The e=mc² seems to be to be spot on if related to the speed at which information travel or can be transmitted. So as long as this is not violated then, space can expand faster then the speed of light for instance.

Scenario 2: I understand that as I travel ever faster toward the speed of light, the energy required to get me there becomes infinite because my mass also becomes infinite. Is my mass a result of other gravitational bodies? Is there a measurable increase with the shuttle and its ohms burns? In my mind, if I kept applying that ohms burn, eventually I would get faster and faster, but why would my mass increase with no other influences?

All thoughts welcome. :)

Thanks,
Adam

 

[phinds]

Since you cannot travel at c, your question makes no sense.

Were you travel CLOSE to the speed of light and add another speed to it, as you described, they do NOT "add" in the way you think. Look up "relativistic speed addition"
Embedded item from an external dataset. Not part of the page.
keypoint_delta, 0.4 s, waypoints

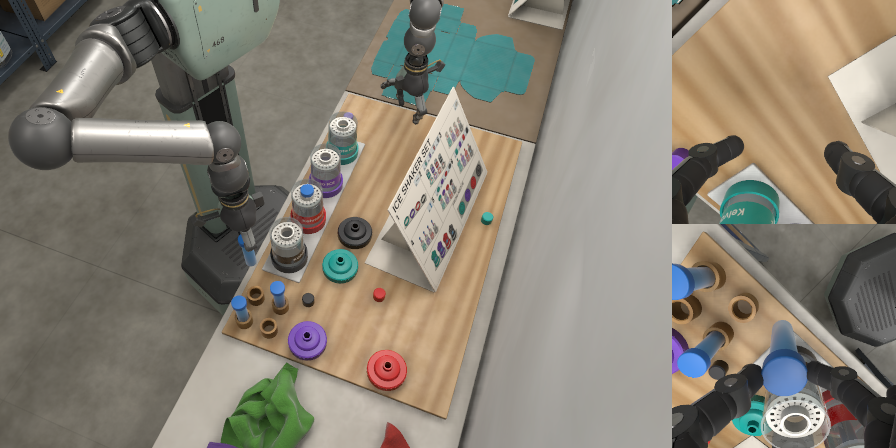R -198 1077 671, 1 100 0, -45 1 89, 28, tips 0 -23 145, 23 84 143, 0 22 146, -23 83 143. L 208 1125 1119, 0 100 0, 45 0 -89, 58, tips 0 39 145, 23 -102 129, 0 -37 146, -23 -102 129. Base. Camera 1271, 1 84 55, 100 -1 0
Since, as you assumed, this topic has been discussed here approximately 14,138 times, why not do a forum search?

 

[Drakkith]

Your mass does not change as you increase in speed. You can see this by using the full form of Einstein's equation. I'd type it in, but I'm on my phone and cannot. However, the equation includes a term for momentum on the right side so that the energy of an object depends on both the mass and the momentum. So while mass stays the same as you increase in speed, momentum increases, which means total energy increases without any need for mass to change.

 

[phinds]

To add to what Drakkith said, consider this: all motion is relative so talking about it only makes sense by defining the frame of reference that you are using. BUT ... regardless of what frame of reference you use, YOU are always in your own frame of reference. It then follows that according to the guy standing next to you, you are not moving at all and according to an accelerated particle at CERN, you are moving at almost the speed of light. SO ... according to your understanding, the guy next to you is convinced that your mass is the same amount that you think it is whereas the particle thinks you have a HUGE mass. How could they both be right in any absolute sense? Do you feel any more massive just because the particle thinks you are?

 

[dauto]

The correct formula to add a passengers speed (relative to the train) $v_{relative}$ to the speed of the train $v_{train}$ to find its speed relative to the ground $v_{passenger}$ , assuming both passenger and train are moving in the same direction, is $$v_{passenger}=\frac{v_{relative} + v_{train}}{1+\frac{v_{relative}\times v_{train}}{c^2}},$$ where c is the speed of light.